In: Statistics and Probability
a. For the experiment in which the number of computers in use at a six - computer lab is observed, let B, C be the events defined as B = {3, 4, 5, 6}, and C = {1, 3, 5}. Give the event (B ^ C) using set notation (i.e using { } ).
b. Suppose that the probability of a person getting a certain rare disease is 0.0004 . Consider a town of 10,000 people. What is the approximate probability of seeing more than 3 new cases in a year?
c. To get to work, a commuter must cross train tracks. The time the train arrives varies slightly from day to day, but the commuter estimates he will be stopped 10% of work days. During a certain 5 - day work week, what is the probability that he gets stopped at least once during the week?

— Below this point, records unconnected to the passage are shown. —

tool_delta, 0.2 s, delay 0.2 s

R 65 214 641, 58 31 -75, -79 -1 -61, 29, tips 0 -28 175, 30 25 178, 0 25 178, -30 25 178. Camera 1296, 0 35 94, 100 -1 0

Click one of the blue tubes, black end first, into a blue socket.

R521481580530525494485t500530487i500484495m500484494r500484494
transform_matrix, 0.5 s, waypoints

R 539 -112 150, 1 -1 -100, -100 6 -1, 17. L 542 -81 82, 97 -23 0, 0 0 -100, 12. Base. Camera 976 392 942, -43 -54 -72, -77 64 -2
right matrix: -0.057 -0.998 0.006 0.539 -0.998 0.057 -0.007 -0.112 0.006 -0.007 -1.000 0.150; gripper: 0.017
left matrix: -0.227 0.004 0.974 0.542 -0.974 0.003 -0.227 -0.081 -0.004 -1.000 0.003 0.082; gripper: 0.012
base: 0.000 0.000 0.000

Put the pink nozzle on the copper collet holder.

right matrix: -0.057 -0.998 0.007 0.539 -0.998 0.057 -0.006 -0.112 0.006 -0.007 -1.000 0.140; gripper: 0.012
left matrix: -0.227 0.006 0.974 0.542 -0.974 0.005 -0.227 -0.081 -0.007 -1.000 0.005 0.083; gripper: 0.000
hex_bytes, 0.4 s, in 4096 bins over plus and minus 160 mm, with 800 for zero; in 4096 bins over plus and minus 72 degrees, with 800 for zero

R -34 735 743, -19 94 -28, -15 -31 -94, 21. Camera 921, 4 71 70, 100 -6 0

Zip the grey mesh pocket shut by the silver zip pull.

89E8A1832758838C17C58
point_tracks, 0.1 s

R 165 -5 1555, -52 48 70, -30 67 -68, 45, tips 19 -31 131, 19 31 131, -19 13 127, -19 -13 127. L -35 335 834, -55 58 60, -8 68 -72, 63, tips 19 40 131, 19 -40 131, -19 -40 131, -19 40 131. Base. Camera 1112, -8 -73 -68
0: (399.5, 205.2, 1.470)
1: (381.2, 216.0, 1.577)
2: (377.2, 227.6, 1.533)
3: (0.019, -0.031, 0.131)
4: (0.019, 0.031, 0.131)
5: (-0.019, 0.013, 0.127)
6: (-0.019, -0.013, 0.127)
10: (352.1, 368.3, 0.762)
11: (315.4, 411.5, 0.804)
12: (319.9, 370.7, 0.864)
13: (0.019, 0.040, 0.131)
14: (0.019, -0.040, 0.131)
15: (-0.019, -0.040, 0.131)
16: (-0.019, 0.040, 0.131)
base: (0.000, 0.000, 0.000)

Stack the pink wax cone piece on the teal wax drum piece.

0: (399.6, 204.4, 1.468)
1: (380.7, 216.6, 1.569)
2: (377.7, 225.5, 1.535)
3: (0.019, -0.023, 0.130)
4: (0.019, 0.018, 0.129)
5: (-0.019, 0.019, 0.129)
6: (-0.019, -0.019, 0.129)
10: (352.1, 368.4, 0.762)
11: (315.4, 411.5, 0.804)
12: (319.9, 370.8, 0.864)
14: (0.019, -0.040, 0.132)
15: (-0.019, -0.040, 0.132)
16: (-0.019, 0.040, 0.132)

d. Suppose occurrences of sales on a small company’s website are modeled by a Poisson model with λ = 6/hour. What is the probability that the next sale will happen in the next 12 minutes?
solution:
a) Given that
U = { 1,2,3,4,5,6}
B = {3,4,5,6} and C = {1,3,5}
B's complement - B^c = U - B = { 1,2,3,4,5,6} - {3,4,5,6} = {1,2}
Note: sometimes logical notation - B conjunction C - BΛC = B and C ={3,5}
b) Given that
The probability of a person getting certain rare disease = 0.0004
Total No.of people = 10,000
Using poisson Distribution, we have
P(X=x) = (e^-λ * λ ^x) / x!
Here, λ = np [ since, poisson distribution is the limiting case of Binomial Distribution]
λ = 10000 * 0.0004 = 4
P(seing more than 3 cases per year) = P(X>3)
= 1 - P(X<=3)
= 1 - [ P(X=0) + P(X=1) + P(x=2) + P(X=3)]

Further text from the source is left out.